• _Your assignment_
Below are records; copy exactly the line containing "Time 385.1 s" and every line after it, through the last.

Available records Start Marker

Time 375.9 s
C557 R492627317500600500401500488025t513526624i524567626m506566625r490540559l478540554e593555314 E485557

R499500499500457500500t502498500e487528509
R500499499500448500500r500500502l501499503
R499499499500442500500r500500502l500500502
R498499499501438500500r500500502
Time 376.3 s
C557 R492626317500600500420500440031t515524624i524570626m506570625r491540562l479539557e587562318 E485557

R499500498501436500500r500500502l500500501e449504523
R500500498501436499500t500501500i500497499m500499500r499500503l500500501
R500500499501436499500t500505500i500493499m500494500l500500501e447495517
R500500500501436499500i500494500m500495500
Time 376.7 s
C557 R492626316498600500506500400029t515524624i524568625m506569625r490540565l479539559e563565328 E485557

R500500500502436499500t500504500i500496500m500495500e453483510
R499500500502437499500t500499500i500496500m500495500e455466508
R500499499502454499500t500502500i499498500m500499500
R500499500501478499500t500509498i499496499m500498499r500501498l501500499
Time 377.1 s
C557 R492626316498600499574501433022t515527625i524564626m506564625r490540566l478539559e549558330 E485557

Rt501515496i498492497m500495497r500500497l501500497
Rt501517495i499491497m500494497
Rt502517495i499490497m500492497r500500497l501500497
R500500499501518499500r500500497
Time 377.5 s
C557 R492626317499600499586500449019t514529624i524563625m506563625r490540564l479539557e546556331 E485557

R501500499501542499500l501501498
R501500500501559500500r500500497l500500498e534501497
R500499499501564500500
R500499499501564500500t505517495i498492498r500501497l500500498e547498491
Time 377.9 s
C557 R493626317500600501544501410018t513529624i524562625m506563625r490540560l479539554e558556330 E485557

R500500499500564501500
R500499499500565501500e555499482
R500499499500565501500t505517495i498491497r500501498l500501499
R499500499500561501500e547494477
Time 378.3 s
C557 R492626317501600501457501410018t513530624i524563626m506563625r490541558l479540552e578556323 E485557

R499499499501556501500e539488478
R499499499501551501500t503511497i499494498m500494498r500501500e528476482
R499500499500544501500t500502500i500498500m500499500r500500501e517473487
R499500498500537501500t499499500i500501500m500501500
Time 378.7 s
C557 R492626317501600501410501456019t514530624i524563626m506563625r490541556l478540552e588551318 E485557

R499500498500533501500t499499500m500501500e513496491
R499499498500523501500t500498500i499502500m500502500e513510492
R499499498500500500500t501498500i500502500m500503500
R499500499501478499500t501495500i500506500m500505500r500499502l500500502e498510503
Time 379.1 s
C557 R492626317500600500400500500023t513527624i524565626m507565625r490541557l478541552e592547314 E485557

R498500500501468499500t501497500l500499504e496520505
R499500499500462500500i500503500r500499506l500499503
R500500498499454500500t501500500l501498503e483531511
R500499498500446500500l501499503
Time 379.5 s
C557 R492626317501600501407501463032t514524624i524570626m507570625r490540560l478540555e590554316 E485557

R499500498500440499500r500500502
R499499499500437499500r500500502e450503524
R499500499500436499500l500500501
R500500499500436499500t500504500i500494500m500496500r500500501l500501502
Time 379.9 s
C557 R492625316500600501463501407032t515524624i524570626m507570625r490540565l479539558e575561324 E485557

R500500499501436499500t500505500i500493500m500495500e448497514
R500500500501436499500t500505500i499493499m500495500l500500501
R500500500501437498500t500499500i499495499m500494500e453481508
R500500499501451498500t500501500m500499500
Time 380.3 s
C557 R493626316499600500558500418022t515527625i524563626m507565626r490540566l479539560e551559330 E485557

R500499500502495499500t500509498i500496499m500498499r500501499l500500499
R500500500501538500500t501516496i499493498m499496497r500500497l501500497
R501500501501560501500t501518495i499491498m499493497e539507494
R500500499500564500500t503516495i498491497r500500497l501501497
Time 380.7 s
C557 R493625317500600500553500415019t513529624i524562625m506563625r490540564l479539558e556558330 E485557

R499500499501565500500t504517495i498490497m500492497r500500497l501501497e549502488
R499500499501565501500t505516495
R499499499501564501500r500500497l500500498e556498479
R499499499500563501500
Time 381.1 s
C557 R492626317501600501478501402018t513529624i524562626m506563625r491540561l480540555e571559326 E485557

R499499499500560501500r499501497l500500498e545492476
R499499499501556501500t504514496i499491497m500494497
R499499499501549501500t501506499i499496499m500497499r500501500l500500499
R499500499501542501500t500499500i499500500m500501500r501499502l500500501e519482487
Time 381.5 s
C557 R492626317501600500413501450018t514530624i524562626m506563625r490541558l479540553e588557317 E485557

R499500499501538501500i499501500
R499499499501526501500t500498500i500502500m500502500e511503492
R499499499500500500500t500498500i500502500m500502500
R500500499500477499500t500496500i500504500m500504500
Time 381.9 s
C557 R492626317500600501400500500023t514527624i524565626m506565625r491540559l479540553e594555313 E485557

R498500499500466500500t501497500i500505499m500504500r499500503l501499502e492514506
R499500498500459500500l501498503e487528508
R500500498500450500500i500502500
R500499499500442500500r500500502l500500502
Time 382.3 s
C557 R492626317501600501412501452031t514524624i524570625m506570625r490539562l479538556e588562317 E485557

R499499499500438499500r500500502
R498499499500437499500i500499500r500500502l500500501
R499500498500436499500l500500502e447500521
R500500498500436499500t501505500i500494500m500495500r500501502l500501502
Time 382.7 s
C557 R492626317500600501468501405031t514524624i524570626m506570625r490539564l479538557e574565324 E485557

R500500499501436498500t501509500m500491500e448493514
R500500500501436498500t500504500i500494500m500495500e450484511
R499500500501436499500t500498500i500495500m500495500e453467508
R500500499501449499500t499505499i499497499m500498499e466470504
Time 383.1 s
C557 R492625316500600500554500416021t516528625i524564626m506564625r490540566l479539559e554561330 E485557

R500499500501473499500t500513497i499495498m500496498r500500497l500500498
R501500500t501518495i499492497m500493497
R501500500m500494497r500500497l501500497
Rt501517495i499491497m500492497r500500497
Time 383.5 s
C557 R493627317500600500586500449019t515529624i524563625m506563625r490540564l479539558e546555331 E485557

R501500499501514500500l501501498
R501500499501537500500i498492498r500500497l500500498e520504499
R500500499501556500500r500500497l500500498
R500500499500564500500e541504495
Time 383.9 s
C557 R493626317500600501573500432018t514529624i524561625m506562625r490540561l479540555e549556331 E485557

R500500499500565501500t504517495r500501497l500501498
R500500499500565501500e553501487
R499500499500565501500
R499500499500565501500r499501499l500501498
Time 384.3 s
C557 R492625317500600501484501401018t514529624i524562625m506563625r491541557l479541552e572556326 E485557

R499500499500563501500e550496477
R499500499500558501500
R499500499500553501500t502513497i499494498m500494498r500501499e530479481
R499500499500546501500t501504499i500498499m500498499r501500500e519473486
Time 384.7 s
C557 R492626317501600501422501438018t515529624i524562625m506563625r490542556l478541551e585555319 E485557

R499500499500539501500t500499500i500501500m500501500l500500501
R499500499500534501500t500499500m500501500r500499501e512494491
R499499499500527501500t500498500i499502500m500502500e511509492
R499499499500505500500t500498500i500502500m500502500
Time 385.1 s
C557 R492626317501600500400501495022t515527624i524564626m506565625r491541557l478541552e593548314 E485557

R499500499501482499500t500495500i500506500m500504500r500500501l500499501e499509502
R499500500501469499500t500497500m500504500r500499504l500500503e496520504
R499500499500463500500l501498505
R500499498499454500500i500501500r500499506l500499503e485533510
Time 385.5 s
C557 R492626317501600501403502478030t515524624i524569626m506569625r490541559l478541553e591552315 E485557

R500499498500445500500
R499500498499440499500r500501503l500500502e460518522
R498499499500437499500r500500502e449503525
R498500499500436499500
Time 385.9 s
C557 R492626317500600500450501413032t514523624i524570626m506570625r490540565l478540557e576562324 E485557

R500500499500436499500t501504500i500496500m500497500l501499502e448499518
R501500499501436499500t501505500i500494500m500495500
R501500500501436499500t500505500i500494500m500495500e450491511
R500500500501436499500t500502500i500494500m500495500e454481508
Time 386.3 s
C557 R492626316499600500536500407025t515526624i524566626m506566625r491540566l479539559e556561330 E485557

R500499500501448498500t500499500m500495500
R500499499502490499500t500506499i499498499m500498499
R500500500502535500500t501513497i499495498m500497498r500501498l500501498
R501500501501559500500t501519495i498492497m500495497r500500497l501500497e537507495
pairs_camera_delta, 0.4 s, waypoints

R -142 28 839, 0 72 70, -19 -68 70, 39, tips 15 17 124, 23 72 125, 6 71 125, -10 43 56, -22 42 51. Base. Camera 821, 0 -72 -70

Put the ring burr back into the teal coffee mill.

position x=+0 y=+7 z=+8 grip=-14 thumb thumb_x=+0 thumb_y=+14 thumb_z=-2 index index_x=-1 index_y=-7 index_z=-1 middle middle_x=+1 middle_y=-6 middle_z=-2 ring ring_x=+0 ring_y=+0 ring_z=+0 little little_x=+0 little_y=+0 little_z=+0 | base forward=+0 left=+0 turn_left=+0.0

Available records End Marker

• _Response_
Time 385.1 s
C557 R492626317501600500400501495022t515527624i524564626m506565625r491541557l478541552e593548314 E485557

R499500499501482499500t500495500i500506500m500504500r500500501l500499501e499509502
R499500500501469499500t500497500m500504500r500499504l500500503e496520504
R499500499500463500500l501498505
R500499498499454500500i500501500r500499506l500499503e485533510
Time 385.5 s
C557 R492626317501600501403502478030t515524624i524569626m506569625r490541559l478541553e591552315 E485557

R500499498500445500500
R499500498499440499500r500501503l500500502e460518522
R498499499500437499500r500500502e449503525
R498500499500436499500
Time 385.9 s
C557 R492626317500600500450501413032t514523624i524570626m506570625r490540565l478540557e576562324 E485557

R500500499500436499500t501504500i500496500m500497500l501499502e448499518
R501500499501436499500t501505500i500494500m500495500
R501500500501436499500t500505500i500494500m500495500e450491511
R500500500501436499500t500502500i500494500m500495500e454481508
Time 386.3 s
C557 R492626316499600500536500407025t515526624i524566626m506566625r491540566l479539559e556561330 E485557

R500499500501448498500t500499500m500495500
R500499499502490499500t500506499i499498499m500498499
R500500500502535500500t501513497i499495498m500497498r500501498l500501498
R501500501501559500500t501519495i498492497m500495497r500500497l501500497e537507495
pairs_camera_delta, 0.4 s, waypoints

R -142 28 839, 0 72 70, -19 -68 70, 39, tips 15 17 124, 23 72 125, 6 71 125, -10 43 56, -22 42 51. Base. Camera 821, 0 -72 -70

Put the ring burr back into the teal coffee mill.

position x=+0 y=+7 z=+8 grip=-14 thumb thumb_x=+0 thumb_y=+14 thumb_z=-2 index index_x=-1 index_y=-7 index_z=-1 middle middle_x=+1 middle_y=-6 middle_z=-2 ring ring_x=+0 ring_y=+0 ring_z=+0 little little_x=+0 little_y=+0 little_z=+0 | base forward=+0 left=+0 turn_left=+0.0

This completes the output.